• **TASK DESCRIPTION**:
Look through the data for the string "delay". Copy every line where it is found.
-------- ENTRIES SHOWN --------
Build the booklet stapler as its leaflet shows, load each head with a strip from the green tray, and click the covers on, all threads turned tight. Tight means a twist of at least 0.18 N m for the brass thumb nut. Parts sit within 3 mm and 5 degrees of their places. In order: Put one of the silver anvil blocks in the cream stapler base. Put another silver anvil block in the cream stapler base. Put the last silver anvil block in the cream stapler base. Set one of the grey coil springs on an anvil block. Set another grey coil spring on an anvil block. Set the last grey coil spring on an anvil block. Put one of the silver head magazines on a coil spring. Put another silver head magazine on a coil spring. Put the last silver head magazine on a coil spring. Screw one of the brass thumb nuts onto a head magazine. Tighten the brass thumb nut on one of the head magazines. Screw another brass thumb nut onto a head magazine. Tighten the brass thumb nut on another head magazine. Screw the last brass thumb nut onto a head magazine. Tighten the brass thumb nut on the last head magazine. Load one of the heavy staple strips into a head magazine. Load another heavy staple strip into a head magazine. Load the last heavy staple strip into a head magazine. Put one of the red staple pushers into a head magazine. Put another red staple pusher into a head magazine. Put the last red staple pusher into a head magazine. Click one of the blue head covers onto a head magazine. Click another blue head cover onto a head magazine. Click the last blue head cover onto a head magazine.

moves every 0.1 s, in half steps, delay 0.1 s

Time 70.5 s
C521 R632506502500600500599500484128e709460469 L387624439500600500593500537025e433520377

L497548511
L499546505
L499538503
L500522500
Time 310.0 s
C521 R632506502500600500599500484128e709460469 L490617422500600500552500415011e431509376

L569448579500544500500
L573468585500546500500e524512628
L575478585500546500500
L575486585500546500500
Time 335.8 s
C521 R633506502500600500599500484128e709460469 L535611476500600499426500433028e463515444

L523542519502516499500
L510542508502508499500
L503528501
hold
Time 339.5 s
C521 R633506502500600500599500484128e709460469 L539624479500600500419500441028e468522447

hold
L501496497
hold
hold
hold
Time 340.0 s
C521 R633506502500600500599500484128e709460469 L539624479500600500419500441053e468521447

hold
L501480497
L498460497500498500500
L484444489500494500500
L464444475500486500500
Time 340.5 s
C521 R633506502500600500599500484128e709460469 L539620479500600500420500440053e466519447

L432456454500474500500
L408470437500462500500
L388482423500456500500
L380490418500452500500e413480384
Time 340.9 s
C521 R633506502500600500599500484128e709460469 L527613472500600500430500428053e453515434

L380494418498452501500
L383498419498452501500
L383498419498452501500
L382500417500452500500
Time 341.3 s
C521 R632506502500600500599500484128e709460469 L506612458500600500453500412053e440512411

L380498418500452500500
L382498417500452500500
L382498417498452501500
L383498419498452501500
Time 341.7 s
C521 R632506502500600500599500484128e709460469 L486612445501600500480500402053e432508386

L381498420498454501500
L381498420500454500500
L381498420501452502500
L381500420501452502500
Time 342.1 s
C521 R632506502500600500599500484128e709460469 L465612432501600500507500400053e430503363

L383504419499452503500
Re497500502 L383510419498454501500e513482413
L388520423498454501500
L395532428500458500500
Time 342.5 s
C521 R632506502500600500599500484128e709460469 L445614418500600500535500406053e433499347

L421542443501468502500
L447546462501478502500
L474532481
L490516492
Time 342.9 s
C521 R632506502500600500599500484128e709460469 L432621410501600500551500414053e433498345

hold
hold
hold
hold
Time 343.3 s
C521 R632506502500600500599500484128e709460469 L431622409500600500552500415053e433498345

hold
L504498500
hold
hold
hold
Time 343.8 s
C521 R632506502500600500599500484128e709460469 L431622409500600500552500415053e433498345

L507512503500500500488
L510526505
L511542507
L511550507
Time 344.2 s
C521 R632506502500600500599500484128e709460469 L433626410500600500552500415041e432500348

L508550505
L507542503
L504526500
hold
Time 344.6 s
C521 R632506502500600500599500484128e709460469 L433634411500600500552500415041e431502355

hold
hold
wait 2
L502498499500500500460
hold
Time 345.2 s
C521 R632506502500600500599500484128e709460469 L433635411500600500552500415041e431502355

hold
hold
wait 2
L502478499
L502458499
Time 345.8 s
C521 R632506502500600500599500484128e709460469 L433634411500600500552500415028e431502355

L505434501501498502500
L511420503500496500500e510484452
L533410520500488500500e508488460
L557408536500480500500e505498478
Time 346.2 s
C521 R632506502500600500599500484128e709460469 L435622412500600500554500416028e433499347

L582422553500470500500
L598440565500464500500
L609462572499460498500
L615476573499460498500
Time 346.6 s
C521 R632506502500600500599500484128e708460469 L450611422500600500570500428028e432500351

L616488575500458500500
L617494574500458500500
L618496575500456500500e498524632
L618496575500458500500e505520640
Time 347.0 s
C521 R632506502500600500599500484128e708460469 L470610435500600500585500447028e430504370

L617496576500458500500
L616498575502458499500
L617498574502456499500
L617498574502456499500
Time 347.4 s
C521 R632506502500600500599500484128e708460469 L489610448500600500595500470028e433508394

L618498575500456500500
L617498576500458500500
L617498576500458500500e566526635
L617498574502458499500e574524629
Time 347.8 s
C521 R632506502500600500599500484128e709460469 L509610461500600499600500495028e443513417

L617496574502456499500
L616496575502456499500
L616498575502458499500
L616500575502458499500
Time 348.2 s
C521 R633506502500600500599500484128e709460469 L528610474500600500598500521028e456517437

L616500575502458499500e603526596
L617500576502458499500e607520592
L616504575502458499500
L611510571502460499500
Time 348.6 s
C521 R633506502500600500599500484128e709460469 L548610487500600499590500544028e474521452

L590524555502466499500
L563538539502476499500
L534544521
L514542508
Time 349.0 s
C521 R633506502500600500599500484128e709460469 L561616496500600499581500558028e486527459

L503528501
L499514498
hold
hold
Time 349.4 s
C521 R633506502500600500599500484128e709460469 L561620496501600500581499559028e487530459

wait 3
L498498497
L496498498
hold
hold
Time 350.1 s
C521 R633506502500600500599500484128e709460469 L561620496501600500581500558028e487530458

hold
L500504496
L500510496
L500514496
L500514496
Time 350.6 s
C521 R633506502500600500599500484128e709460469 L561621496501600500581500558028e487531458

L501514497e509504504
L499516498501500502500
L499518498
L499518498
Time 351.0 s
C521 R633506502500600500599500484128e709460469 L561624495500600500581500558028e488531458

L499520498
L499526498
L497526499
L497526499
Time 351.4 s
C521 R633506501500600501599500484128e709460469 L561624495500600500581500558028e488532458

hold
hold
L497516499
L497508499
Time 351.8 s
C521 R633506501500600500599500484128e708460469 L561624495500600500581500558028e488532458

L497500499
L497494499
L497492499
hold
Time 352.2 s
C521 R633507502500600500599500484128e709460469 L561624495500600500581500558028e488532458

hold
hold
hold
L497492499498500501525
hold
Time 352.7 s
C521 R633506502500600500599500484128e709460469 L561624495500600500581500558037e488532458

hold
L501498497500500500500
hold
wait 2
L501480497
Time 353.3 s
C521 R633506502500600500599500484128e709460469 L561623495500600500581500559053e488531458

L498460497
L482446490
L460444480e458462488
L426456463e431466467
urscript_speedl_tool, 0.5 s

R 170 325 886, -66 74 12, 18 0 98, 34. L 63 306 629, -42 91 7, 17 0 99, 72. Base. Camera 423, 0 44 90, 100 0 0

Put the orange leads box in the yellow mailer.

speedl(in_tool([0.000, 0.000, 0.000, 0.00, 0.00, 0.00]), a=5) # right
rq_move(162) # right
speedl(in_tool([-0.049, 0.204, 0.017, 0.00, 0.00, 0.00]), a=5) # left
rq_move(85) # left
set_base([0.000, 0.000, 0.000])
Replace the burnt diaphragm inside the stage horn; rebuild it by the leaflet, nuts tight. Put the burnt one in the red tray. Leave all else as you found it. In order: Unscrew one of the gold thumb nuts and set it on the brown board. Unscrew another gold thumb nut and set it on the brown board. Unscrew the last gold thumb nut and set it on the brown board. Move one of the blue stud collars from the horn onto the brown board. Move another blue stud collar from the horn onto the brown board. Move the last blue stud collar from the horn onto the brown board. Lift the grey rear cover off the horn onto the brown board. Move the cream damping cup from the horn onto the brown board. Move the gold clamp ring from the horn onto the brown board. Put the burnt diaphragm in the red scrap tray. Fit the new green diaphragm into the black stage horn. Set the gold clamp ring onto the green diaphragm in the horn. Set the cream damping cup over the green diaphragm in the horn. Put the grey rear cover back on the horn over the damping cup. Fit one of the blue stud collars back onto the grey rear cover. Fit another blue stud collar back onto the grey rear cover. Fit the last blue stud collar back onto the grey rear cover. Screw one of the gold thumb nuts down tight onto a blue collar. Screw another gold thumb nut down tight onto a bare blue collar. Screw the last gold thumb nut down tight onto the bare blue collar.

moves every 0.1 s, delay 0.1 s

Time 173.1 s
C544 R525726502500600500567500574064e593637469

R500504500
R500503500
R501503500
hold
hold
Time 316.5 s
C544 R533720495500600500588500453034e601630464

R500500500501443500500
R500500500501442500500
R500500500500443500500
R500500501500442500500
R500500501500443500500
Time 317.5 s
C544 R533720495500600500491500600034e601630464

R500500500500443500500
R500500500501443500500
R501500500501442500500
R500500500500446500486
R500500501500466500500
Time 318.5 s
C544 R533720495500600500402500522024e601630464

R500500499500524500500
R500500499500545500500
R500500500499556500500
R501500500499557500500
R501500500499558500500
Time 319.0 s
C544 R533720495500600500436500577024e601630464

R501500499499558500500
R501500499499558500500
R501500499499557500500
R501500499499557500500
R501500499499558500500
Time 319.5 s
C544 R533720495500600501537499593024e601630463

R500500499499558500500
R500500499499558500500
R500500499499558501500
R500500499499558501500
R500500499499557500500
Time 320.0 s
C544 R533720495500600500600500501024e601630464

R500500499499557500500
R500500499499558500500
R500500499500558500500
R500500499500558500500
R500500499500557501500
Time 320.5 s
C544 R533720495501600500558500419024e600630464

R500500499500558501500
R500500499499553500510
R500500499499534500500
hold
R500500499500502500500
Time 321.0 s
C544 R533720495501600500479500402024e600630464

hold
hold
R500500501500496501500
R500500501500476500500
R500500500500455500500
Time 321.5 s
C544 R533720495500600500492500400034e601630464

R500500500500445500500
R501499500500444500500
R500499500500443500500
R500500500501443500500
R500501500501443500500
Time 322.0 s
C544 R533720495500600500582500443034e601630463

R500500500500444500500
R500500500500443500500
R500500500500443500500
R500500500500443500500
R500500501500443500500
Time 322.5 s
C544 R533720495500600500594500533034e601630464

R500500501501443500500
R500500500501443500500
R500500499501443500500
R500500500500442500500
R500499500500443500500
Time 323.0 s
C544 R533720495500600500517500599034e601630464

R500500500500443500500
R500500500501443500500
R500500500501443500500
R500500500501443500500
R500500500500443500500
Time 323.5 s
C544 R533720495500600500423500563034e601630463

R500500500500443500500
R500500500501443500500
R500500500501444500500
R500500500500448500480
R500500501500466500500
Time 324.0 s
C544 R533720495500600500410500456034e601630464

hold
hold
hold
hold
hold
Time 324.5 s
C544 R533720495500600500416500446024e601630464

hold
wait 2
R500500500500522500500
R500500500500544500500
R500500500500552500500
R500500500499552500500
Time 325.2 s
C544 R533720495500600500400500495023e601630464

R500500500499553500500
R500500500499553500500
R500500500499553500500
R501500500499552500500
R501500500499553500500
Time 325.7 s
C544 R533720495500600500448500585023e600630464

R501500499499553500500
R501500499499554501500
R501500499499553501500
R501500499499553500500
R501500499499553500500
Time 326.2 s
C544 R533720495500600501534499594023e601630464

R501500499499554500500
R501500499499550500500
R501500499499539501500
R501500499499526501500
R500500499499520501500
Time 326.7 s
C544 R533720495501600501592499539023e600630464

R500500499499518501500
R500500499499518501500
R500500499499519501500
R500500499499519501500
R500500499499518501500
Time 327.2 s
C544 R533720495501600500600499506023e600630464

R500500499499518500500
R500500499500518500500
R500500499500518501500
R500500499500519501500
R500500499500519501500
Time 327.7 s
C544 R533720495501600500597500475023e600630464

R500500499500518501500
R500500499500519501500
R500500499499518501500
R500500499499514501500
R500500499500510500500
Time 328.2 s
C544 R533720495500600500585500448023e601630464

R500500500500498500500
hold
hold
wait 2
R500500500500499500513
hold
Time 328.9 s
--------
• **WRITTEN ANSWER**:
moves every 0.1 s, in half steps, delay 0.1 s
moves every 0.1 s, delay 0.1 s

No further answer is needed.